Dataframe Plugins¶
Dataframe plugins implement physical transformation execution using a specific dataframe library while preserving logical semantics from DTCS and the Pipeline Plan.
Status: shipped in 0.5.0 for Polars and Pandas dataframe execution.
0.12–0.14 add Polars/PySpark/Pandas portable compilation via the same
etlantic-polars package (etlantic.transform_compilers).
Native @implementation() callables remain available for both engines.
Portable execution without a native Polars callable works for the kernel claim
set when Profile.portable_transform_policy is prefer or require.
ETLantic does not depend on a dataframe library. Install plugins separately:
Protocol¶
The versioned protocol is etlantic.dataframe/1. Plugins implement
materialize → invoke → normalize → validate → metrics → cleanup. The local
orchestrator consumes the resolved PipelinePlan without reselecting an
engine.
Capabilities¶
Plugins publish capabilities such as eager/lazy execution, Arrow import and export, schema inspection, invalid-row separation, cancellation, and thread-safety. Unsupported requirements fail at validation or planning.
Implementations¶
@NormalizeCustomers.implementation("polars")

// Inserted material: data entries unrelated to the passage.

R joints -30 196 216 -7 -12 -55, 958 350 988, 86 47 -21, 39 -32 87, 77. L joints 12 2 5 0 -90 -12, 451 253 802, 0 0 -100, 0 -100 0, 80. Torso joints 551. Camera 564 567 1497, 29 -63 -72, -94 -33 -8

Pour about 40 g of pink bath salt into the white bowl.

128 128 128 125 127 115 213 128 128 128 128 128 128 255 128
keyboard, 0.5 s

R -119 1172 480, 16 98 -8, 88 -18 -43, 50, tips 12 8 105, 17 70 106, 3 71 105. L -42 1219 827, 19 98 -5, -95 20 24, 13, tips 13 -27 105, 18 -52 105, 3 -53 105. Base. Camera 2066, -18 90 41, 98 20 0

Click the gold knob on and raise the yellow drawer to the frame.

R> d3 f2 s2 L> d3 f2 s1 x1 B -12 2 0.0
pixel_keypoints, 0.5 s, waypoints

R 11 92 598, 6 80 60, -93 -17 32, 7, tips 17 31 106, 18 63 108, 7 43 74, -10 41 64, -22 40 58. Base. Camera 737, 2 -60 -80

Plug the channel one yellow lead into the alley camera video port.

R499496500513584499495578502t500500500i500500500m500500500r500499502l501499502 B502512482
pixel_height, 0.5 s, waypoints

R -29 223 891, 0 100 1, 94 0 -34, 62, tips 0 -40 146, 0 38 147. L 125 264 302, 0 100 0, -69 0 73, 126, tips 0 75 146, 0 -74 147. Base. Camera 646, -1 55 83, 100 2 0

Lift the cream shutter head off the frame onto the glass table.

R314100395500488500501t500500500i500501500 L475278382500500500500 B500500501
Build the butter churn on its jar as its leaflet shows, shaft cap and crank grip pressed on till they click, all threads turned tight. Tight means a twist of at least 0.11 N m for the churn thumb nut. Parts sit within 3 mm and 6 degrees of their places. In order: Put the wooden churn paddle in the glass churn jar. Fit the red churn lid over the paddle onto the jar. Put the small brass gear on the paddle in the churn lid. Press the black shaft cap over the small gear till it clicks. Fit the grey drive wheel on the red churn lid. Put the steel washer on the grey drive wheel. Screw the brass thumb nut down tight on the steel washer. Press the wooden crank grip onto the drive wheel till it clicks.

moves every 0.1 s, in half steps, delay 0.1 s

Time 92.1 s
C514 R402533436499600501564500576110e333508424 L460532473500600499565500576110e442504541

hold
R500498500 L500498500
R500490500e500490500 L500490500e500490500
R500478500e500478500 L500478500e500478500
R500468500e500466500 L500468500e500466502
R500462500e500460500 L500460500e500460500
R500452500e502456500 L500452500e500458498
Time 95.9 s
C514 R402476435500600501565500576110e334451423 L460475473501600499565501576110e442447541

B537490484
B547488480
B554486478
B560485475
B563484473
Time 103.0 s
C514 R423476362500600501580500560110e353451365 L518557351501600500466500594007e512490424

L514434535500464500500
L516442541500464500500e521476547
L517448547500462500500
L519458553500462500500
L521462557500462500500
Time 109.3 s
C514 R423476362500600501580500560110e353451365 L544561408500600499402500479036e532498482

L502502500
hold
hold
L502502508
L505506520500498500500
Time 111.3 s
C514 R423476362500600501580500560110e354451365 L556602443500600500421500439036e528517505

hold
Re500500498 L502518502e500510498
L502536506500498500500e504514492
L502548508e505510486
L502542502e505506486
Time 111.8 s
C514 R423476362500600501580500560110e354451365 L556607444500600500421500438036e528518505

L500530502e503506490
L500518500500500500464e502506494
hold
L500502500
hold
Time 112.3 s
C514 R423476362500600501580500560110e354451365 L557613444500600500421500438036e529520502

def normalize_polars(customers: pl.DataFrame) -> pl.DataFrame: ...
@NormalizeCustomers.implementation("pandas")
def normalize_pandas(customers: pd.DataFrame) -> pd.DataFrame: ...

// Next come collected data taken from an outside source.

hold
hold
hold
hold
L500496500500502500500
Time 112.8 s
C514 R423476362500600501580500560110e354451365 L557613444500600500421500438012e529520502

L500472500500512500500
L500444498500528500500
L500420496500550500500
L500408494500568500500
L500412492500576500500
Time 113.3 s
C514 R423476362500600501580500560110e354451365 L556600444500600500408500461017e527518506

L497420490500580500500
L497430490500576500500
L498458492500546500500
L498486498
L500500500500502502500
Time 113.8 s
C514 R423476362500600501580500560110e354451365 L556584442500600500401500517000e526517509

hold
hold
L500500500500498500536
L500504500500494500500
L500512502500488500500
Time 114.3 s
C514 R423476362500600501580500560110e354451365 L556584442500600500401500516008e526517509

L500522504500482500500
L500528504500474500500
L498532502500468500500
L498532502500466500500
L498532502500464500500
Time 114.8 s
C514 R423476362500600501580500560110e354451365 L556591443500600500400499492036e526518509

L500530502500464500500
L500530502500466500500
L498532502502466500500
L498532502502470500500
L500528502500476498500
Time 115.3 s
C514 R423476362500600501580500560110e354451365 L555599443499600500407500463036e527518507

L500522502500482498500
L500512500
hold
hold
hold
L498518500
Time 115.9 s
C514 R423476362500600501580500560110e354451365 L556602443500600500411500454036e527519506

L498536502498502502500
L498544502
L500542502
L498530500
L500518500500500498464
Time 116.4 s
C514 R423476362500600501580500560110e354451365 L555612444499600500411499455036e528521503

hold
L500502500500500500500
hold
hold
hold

Select the engine with Profile.dataframe_engine = "polars" or "pandas".
Portable compilation (0.12–0.14 relational)¶
Transform compilers analyze and compile DTCS Transformation Plans produced by portable definitions:
@NormalizeCustomers.portable
def normalize(customers):
return customers.select("customer_id", "full_name")
etlantic-polars converts supported kernel IR into native expressions,
preserves portable semantics, validates frames at contract boundaries, and
normalizes named outputs. Unsupported expressions fail during planning
(PMXFORM301). See examples/portable_polars_kernel.py.